How-to reproduce: * Plug external wireless card with chipset handled by ath5k [ http://www.ubnt.com/src ] * Boot Linux with slub_debug * Remove all non-essential modules (all those possible at least) * Start kismet * Come back in the morning to check the logs. syslog on attachment. You'll notice at the end of the log a non directly related event. I'm assuming the card data is being written in various places it shouldn't causing major random screwups, so I've kept it for completeness sake. P.S.: memtested for 7h, no errors.
Created attachment 26159 [details] syslog of 2.6.34-daily-20100421
Poison overwritten on buffers allocated from ath_rxbuf_alloc...
ath5k guys, ping?
here is the mailing list thread with more infos: http://marc.info/?l=linux-kernel&m=127200639509775&w=2
hey pedro, can you please tell us the exact chipset revisions as seen in dmesg and can you please load the module with debug output enabled ("modprobe ath5k debug=1") and then post the output of "dmesg|grep cachelsz". thanks
On irc, nbd indicated we were missing a dma_sync somewhere when this first came up. But we use the pci_xxx apis instead of the generic dma apis unlike ath9k. Something to consider though. PS, semester just ended so I can look at bugs again :)
there is a bug report for ath9k which looks *very* similar: http://marc.info/?l=linux-kernel&m=127379077422354&w=2
Created attachment 26375 [details] patch for rx desc size could you pleas try this patch and see if the problem persists?
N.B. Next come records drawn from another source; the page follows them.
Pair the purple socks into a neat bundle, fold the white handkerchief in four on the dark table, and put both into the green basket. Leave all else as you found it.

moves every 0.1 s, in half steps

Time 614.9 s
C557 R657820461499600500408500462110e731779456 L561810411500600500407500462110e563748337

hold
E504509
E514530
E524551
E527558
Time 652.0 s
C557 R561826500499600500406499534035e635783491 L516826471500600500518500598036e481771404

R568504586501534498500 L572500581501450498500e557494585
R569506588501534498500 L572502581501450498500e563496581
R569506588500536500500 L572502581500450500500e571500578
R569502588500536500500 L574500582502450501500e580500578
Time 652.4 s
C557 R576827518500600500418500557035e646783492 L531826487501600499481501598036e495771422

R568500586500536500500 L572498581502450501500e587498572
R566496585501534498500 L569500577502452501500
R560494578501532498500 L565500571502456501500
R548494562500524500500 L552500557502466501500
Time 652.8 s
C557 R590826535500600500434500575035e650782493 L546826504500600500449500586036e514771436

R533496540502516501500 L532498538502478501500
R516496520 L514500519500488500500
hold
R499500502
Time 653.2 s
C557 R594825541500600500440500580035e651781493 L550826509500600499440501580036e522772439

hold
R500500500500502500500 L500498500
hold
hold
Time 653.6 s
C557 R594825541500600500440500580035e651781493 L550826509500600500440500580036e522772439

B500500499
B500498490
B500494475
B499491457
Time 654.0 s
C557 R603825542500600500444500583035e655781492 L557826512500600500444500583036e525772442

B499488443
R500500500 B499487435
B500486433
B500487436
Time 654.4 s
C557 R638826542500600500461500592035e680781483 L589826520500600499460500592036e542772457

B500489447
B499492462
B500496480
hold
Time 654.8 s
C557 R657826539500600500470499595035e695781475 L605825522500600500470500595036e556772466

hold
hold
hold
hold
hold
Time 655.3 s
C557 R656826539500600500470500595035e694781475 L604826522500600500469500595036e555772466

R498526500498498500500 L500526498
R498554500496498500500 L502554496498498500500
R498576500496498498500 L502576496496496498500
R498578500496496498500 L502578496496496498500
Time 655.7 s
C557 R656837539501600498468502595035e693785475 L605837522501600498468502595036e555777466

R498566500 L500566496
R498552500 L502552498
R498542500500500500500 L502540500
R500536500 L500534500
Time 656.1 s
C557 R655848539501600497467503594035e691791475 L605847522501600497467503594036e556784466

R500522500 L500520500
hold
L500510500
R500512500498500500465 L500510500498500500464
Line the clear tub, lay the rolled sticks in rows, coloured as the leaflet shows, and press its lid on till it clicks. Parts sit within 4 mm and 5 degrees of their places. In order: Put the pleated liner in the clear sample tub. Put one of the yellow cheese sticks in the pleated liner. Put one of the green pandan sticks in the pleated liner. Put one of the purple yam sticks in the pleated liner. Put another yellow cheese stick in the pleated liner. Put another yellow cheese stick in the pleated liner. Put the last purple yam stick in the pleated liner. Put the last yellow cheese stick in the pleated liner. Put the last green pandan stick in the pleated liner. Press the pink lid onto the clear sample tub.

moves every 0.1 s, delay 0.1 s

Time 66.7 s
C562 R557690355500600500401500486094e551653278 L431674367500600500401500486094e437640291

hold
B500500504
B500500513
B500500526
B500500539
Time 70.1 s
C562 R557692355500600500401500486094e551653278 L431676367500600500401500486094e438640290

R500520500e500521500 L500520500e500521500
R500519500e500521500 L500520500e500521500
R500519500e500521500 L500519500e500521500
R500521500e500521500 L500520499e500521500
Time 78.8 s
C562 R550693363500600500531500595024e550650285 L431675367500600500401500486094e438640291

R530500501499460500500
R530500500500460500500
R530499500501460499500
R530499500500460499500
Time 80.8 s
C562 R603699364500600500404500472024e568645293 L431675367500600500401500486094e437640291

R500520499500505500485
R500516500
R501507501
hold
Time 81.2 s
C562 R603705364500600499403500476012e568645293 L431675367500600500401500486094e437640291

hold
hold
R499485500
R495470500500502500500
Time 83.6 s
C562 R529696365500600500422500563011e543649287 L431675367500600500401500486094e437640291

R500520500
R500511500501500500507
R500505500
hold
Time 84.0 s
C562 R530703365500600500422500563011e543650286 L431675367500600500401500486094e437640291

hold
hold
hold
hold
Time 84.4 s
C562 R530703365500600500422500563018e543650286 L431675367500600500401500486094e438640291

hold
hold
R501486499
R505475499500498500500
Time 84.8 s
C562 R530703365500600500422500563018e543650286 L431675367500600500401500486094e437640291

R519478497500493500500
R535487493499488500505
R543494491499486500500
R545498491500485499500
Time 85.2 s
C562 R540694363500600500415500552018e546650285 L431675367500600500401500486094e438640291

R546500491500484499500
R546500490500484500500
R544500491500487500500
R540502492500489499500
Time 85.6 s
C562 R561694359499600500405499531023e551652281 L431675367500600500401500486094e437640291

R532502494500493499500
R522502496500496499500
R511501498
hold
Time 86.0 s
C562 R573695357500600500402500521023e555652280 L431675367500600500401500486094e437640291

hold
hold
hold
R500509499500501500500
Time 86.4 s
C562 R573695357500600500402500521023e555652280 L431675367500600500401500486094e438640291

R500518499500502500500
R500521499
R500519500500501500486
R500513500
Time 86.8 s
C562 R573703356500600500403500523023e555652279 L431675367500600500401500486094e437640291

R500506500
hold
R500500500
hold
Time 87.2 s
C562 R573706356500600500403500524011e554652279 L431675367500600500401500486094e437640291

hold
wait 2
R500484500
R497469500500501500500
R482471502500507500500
I can't give you further info before Monday: the kernel I'm using hasn't ath5k debug support. On Sunday night (GMT) I'll have the `dmesg| grep cachelsz' info and on Monday night I'll hopefully have tested the patch.
$ dmesg| grep cachelsz ath5k phy2: (ath5k_rx_start:1681): cachelsz 64 rx_bufsize 2560 Will proceed testing tonight with 2.6.34 kernel + your patch.
Nope, still not working. I'm afraid the stacktrace stopped at the middle, but here it goes anyway.
Created attachment 26418 [details] syslog
hmm, that looks like a different bug to me - no "Poison overwritten" message... could you try the same kernel version you had the original bug with + only the patch? thanks!
I'd prefer removing the patch and see if the "Poison overwritten" reappears, if you don't mind, so as to not compile the whole kernel again?
Just curious, could you also post output of "objdump -S net/wireless/cfg80211.ko" on this kernel with the null pointer dereference? Stack trace seems to indicate slab_free is involved so it could still be slab corruption (was slub debug off this time?). I would like to see what the registers correspond to. By the way, ccache is a big help for making recompiles less painful.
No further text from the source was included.